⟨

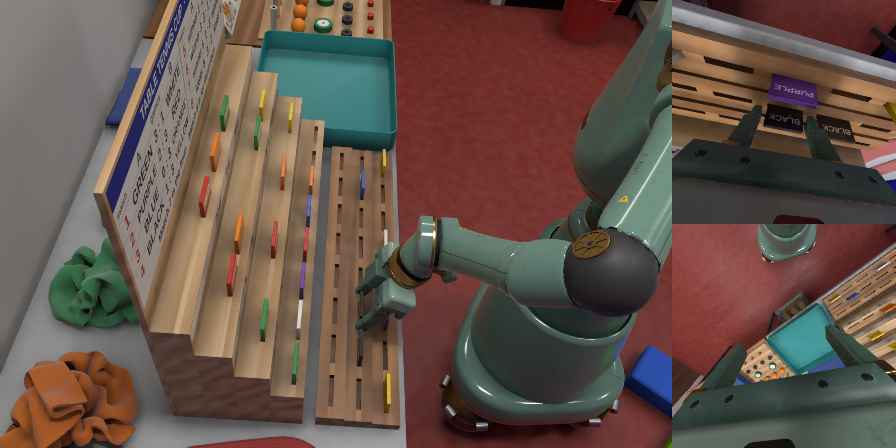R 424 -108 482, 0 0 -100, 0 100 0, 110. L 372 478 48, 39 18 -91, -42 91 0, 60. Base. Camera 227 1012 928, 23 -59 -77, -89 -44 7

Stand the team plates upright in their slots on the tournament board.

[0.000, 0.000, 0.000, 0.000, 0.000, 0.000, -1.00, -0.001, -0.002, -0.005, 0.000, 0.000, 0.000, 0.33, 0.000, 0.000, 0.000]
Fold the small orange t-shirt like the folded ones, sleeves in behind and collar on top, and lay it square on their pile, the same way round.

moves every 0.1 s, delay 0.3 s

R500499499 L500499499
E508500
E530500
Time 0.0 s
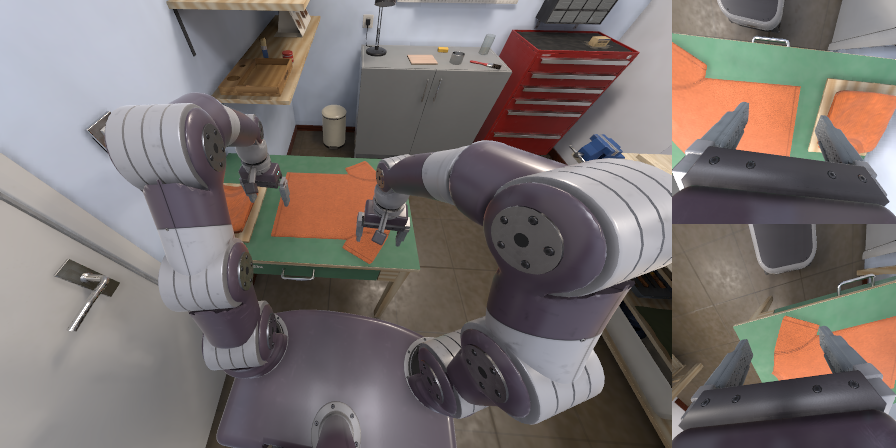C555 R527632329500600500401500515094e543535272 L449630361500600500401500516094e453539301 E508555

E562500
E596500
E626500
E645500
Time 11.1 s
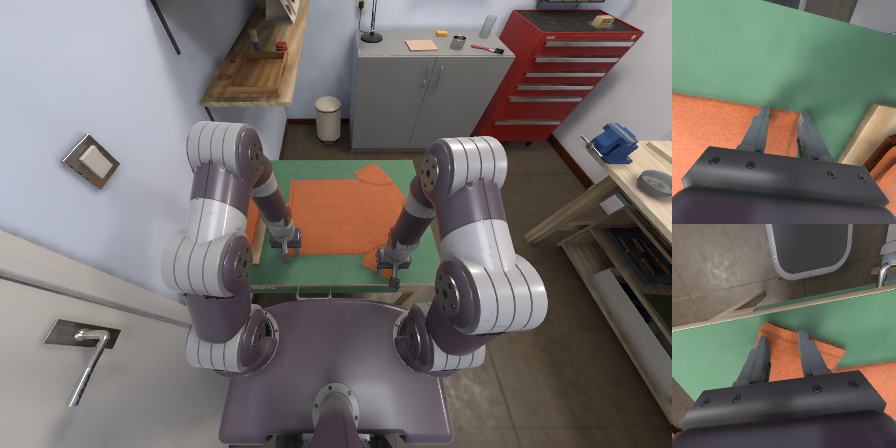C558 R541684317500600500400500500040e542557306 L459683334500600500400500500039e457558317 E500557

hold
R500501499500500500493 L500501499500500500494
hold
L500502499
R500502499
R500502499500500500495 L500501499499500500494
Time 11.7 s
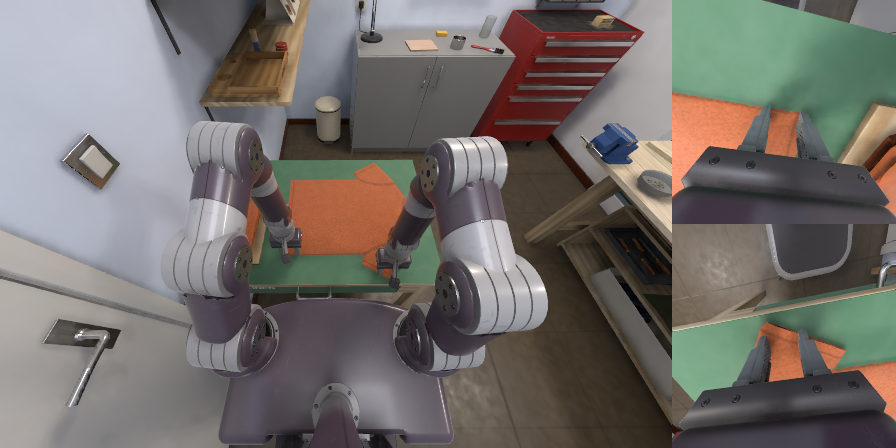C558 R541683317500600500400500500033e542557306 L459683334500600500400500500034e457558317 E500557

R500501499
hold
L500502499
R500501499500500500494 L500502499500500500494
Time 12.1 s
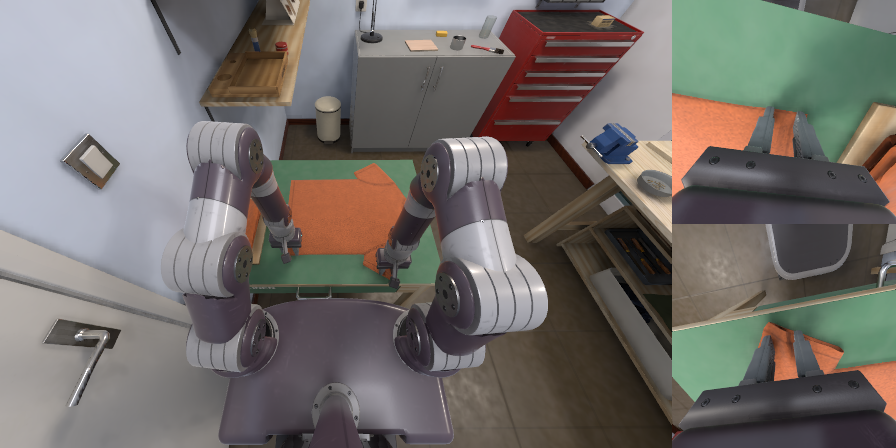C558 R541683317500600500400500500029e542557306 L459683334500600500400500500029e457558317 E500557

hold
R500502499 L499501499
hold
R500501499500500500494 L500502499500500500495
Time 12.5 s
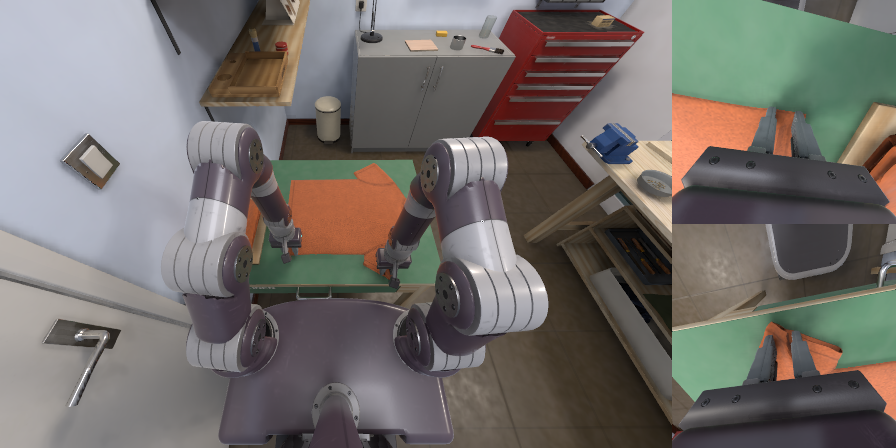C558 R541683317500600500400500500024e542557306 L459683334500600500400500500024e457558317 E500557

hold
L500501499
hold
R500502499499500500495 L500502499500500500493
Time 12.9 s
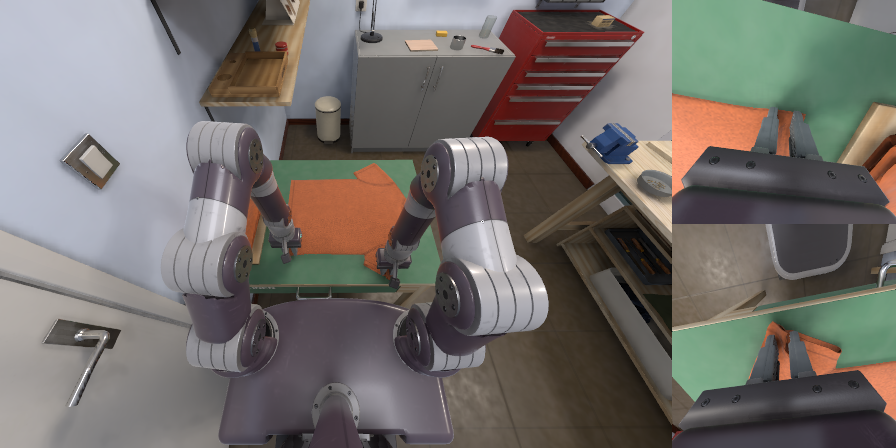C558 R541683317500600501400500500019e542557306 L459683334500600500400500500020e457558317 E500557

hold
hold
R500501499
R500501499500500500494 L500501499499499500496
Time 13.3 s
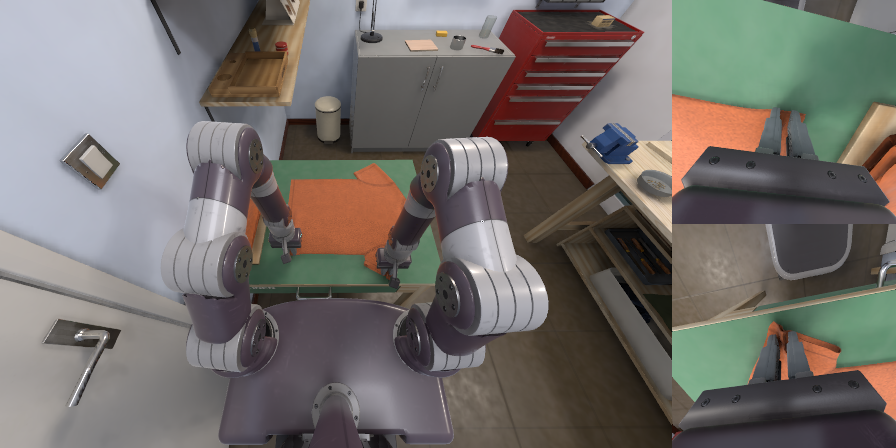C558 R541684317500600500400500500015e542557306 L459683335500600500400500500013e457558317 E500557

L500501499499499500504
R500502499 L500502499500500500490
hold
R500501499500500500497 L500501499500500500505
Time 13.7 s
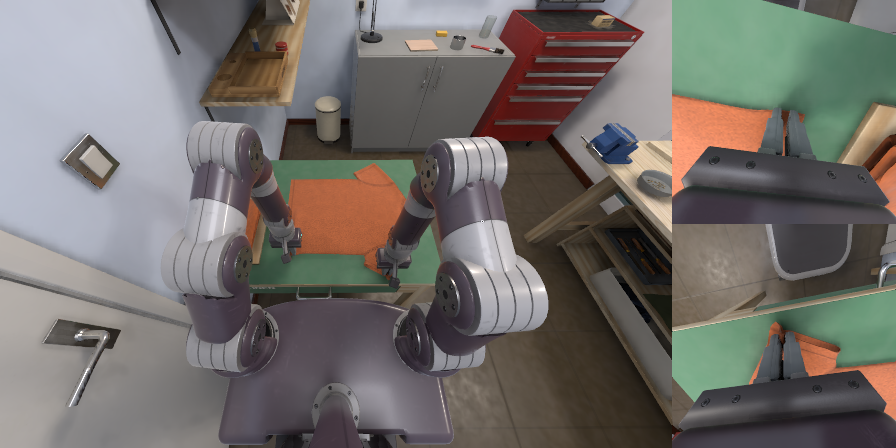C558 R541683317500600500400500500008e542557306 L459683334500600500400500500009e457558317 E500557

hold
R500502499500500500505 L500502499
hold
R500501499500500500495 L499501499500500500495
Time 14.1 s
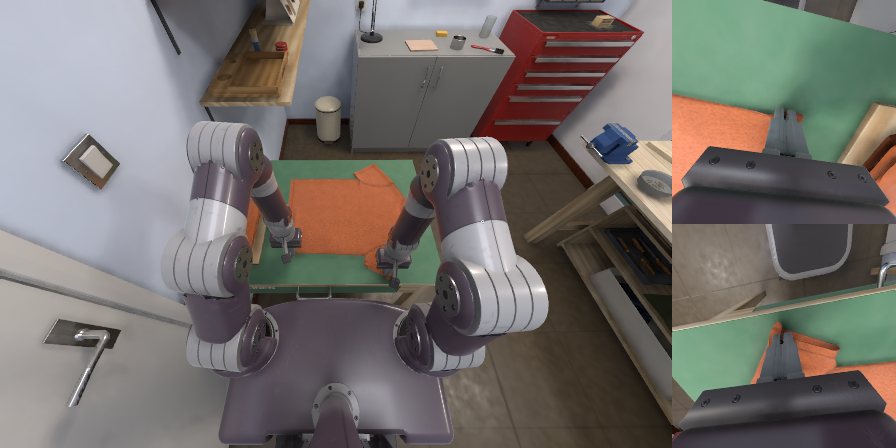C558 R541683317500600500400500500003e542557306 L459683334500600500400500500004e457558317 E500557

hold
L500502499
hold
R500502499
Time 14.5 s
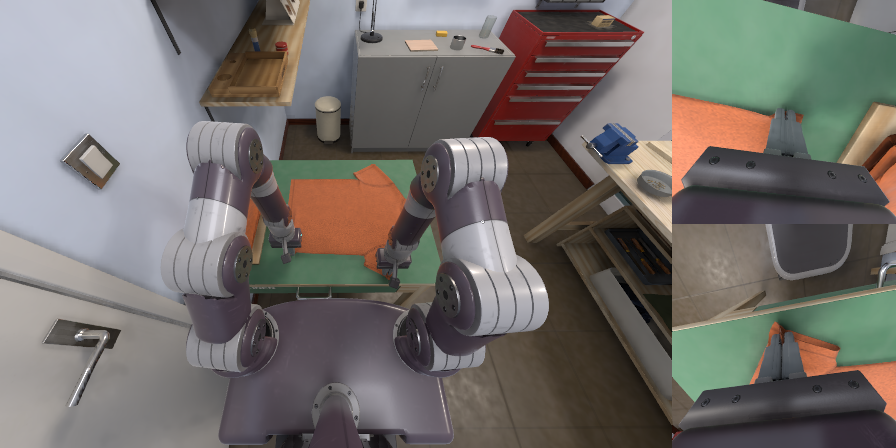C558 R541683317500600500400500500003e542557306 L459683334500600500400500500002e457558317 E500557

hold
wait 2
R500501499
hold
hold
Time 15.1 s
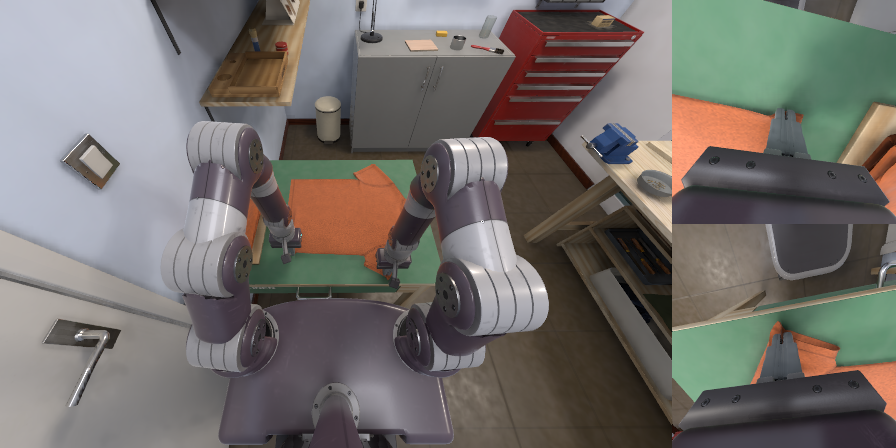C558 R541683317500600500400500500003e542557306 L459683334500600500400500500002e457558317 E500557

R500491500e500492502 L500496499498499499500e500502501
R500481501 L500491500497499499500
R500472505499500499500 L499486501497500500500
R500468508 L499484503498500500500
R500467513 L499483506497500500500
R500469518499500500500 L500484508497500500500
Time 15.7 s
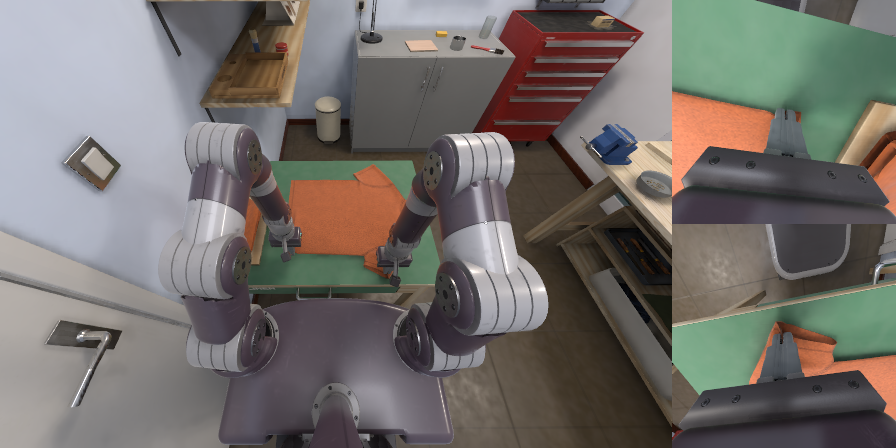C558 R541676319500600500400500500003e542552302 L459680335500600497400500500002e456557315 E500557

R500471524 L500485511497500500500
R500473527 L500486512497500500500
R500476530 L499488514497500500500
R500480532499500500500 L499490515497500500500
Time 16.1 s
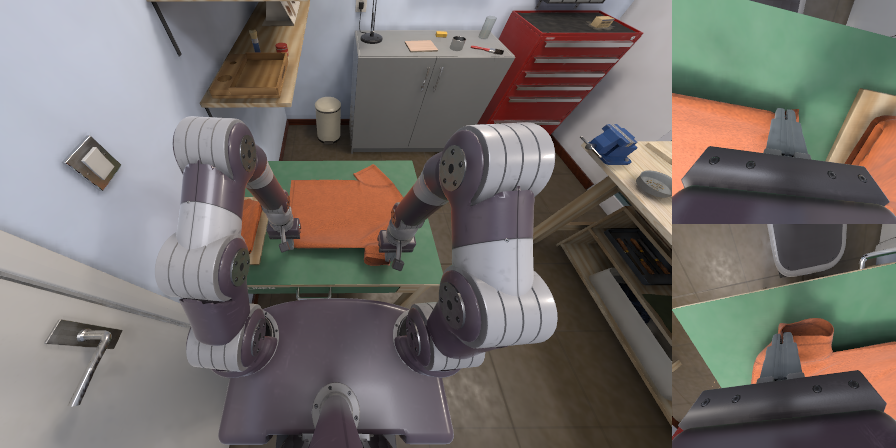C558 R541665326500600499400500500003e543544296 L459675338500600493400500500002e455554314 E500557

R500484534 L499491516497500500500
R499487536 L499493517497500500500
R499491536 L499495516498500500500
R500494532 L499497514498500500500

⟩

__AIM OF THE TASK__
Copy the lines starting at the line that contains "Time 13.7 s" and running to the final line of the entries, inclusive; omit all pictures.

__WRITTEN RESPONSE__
Time 13.7 s
C558 R541683317500600500400500500008e542557306 L459683334500600500400500500009e457558317 E500557

hold
R500502499500500500505 L500502499
hold
R500501499500500500495 L499501499500500500495
Time 14.1 s
C558 R541683317500600500400500500003e542557306 L459683334500600500400500500004e457558317 E500557

hold
L500502499
hold
R500502499
Time 14.5 s
C558 R541683317500600500400500500003e542557306 L459683334500600500400500500002e457558317 E500557

hold
wait 2
R500501499
hold
hold
Time 15.1 s
C558 R541683317500600500400500500003e542557306 L459683334500600500400500500002e457558317 E500557

R500491500e500492502 L500496499498499499500e500502501
R500481501 L500491500497499499500
R500472505499500499500 L499486501497500500500
R500468508 L499484503498500500500
R500467513 L499483506497500500500
R500469518499500500500 L500484508497500500500
Time 15.7 s
C558 R541676319500600500400500500003e542552302 L459680335500600497400500500002e456557315 E500557

R500471524 L500485511497500500500
R500473527 L500486512497500500500
R500476530 L499488514497500500500
R500480532499500500500 L499490515497500500500
Time 16.1 s
C558 R541665326500600499400500500003e543544296 L459675338500600493400500500002e455554314 E500557

R500484534 L499491516497500500500
R499487536 L499493517497500500500
R499491536 L499495516498500500500
R500494532 L499497514498500500500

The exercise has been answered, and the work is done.